Before long, I had succumbed to the night, not to mention, my physical exhaustion. My slumber was extremely restless. What should I have expected? I was lying on the ground, propped up with my jacket against some hard rocks, while
thoughts of the Onyx drifted in and out of my head all night. Every time my heavy lids fell to a close, I saw his sinister dark eyes staring back at me — and each time, they were set onto the face of someone I cared about.
As I lay there dreaming, I felt something hit my face. It landed in the open gash that the Onyx had graciously given me. It really stung (notably a little too much for just a dream). Then something hit my lips. They felt wet. As I pressed them together, I detected a familiar taste. Salt. I moved my hand up to comfort my stinging cheek when I felt something there. A hand. Its warmth and touch were too life-like to be just a dream.
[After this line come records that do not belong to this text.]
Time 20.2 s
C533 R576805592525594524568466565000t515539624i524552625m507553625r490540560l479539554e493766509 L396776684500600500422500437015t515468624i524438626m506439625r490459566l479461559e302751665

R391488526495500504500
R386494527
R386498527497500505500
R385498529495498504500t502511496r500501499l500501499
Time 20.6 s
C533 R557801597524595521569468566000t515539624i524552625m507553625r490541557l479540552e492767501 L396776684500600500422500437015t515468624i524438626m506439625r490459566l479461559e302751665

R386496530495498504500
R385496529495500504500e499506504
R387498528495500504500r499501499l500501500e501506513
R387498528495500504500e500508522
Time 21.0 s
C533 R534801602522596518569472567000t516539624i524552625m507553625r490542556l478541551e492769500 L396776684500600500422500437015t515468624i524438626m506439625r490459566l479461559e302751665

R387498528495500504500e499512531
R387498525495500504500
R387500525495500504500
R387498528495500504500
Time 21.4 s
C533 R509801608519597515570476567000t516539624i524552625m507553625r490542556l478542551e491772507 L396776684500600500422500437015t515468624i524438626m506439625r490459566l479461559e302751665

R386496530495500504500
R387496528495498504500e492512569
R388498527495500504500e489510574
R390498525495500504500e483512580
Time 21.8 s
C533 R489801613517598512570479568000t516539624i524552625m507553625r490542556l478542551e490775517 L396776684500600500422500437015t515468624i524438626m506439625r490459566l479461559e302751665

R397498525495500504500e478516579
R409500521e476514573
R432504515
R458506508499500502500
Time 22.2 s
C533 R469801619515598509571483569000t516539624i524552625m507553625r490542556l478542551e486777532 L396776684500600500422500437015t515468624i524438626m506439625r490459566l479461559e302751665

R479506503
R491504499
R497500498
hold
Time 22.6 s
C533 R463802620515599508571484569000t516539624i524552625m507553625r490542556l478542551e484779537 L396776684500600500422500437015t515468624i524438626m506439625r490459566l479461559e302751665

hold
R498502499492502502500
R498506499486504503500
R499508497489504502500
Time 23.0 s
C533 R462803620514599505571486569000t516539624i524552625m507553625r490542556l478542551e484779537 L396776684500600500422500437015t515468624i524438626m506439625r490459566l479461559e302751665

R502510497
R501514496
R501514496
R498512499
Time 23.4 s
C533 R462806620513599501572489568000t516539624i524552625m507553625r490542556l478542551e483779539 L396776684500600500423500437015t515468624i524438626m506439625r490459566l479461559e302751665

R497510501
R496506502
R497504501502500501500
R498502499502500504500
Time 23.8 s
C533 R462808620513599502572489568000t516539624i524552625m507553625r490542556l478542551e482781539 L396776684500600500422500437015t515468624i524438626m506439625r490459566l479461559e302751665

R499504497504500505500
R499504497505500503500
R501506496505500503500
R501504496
Alarmed, I snapped out of my slumber and jerked myself up to find Tanner sitting on the ground beside me, staring at me with a tender look in his eyes. He had a wet cloth in his hand. Apparently, he’d been nursing my wound while I slept. I smiled back at him, convinced I was starting to grow on my mentor.
Maybe he’ll start showing more of his compassionate side, instead of his cheeky attitude and constant wisecracks?
Tanner’s comforting gaze shifted into a look I’d come to know far too well.
“So,” he began, “I take it the home team won the game?”
Chapter 22 — Blow Me Away
Tanner was undoubtedly referring to the “incident” at the stadium. I straightened myself up, now wide-awake and well on my way to “ticked”.
“How did you know?” I demanded.
“Funny thing,” Tanner sighed, “I was driving back to the motel when I noticed a freak lightning storm churning in the distance. I say, ‘freak’ because the weather forecast showed no signs of rain — for days.” Tanner tapped his finger on his chin. “By the looks of it, I showed up at the end of the third quarter.”
“You were THERE?” I asked, taken aback by his cavalier remark.